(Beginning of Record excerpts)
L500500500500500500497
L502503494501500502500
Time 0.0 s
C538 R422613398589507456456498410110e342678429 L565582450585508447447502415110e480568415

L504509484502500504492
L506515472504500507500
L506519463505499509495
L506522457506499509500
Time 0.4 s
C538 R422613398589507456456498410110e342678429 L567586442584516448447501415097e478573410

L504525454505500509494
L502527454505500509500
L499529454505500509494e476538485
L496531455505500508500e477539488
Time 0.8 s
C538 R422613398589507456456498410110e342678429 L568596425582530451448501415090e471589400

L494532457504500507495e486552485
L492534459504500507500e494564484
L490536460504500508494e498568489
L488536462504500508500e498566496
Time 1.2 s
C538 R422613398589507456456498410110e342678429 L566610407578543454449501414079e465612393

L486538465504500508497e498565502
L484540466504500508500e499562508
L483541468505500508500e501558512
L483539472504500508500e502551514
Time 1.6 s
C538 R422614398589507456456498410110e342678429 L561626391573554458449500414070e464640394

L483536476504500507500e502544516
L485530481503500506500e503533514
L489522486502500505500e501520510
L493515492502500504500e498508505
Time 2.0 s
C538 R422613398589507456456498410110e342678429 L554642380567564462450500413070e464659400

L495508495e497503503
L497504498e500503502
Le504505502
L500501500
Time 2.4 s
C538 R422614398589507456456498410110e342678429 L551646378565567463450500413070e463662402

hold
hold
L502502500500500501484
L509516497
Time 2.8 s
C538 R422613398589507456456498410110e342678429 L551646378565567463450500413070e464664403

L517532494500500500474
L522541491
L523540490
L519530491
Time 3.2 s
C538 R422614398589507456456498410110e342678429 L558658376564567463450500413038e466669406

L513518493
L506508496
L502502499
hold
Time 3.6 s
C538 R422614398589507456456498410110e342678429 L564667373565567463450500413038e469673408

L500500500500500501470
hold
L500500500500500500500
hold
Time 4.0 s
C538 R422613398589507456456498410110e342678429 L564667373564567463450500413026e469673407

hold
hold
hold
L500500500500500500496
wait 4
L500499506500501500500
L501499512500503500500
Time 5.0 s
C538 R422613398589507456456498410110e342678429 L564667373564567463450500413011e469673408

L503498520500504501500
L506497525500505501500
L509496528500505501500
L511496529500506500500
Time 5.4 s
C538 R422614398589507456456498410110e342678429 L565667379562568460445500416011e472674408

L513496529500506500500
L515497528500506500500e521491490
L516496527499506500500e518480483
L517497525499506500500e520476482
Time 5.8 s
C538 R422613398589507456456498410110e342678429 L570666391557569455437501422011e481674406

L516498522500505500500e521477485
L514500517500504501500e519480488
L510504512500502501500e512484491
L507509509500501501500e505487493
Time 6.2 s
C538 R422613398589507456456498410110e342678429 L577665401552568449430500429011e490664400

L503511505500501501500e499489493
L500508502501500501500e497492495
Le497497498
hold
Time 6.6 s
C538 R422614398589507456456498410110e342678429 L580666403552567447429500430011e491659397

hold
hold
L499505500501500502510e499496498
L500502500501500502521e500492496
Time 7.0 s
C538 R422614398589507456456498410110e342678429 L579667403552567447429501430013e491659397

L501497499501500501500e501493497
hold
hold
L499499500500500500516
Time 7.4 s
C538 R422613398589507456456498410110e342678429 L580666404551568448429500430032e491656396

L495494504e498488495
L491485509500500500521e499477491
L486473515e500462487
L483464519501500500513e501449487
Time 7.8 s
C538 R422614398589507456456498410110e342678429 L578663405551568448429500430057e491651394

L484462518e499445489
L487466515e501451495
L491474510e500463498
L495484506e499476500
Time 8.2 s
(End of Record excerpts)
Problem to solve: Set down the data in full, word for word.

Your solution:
L500500500500500500497
L502503494501500502500
Time 0.0 s
C538 R422613398589507456456498410110e342678429 L565582450585508447447502415110e480568415

L504509484502500504492
L506515472504500507500
L506519463505499509495
L506522457506499509500
Time 0.4 s
C538 R422613398589507456456498410110e342678429 L567586442584516448447501415097e478573410

L504525454505500509494
L502527454505500509500
L499529454505500509494e476538485
L496531455505500508500e477539488
Time 0.8 s
C538 R422613398589507456456498410110e342678429 L568596425582530451448501415090e471589400

L494532457504500507495e486552485
L492534459504500507500e494564484
L490536460504500508494e498568489
L488536462504500508500e498566496
Time 1.2 s
C538 R422613398589507456456498410110e342678429 L566610407578543454449501414079e465612393

L486538465504500508497e498565502
L484540466504500508500e499562508
L483541468505500508500e501558512
L483539472504500508500e502551514
Time 1.6 s
C538 R422614398589507456456498410110e342678429 L561626391573554458449500414070e464640394

L483536476504500507500e502544516
L485530481503500506500e503533514
L489522486502500505500e501520510
L493515492502500504500e498508505
Time 2.0 s
C538 R422613398589507456456498410110e342678429 L554642380567564462450500413070e464659400

L495508495e497503503
L497504498e500503502
Le504505502
L500501500
Time 2.4 s
C538 R422614398589507456456498410110e342678429 L551646378565567463450500413070e463662402

hold
hold
L502502500500500501484
L509516497
Time 2.8 s
C538 R422613398589507456456498410110e342678429 L551646378565567463450500413070e464664403

L517532494500500500474
L522541491
L523540490
L519530491
Time 3.2 s
C538 R422614398589507456456498410110e342678429 L558658376564567463450500413038e466669406

L513518493
L506508496
L502502499
hold
Time 3.6 s
C538 R422614398589507456456498410110e342678429 L564667373565567463450500413038e469673408

L500500500500500501470
hold
L500500500500500500500
hold
Time 4.0 s
C538 R422613398589507456456498410110e342678429 L564667373564567463450500413026e469673407

hold
hold
hold
L500500500500500500496
wait 4
L500499506500501500500
L501499512500503500500
Time 5.0 s
C538 R422613398589507456456498410110e342678429 L564667373564567463450500413011e469673408

L503498520500504501500
L506497525500505501500
L509496528500505501500
L511496529500506500500
Time 5.4 s
C538 R422614398589507456456498410110e342678429 L565667379562568460445500416011e472674408

L513496529500506500500
L515497528500506500500e521491490
L516496527499506500500e518480483
L517497525499506500500e520476482
Time 5.8 s
C538 R422613398589507456456498410110e342678429 L570666391557569455437501422011e481674406

L516498522500505500500e521477485
L514500517500504501500e519480488
L510504512500502501500e512484491
L507509509500501501500e505487493
Time 6.2 s
C538 R422613398589507456456498410110e342678429 L577665401552568449430500429011e490664400

L503511505500501501500e499489493
L500508502501500501500e497492495
Le497497498
hold
Time 6.6 s
C538 R422614398589507456456498410110e342678429 L580666403552567447429500430011e491659397

hold
hold
L499505500501500502510e499496498
L500502500501500502521e500492496
Time 7.0 s
C538 R422614398589507456456498410110e342678429 L579667403552567447429501430013e491659397

L501497499501500501500e501493497
hold
hold
L499499500500500500516
Time 7.4 s
C538 R422613398589507456456498410110e342678429 L580666404551568448429500430032e491656396

L495494504e498488495
L491485509500500500521e499477491
L486473515e500462487
L483464519501500500513e501449487
Time 7.8 s
C538 R422614398589507456456498410110e342678429 L578663405551568448429500430057e491651394

L484462518e499445489
L487466515e501451495
L491474510e500463498
L495484506e499476500
Time 8.2 s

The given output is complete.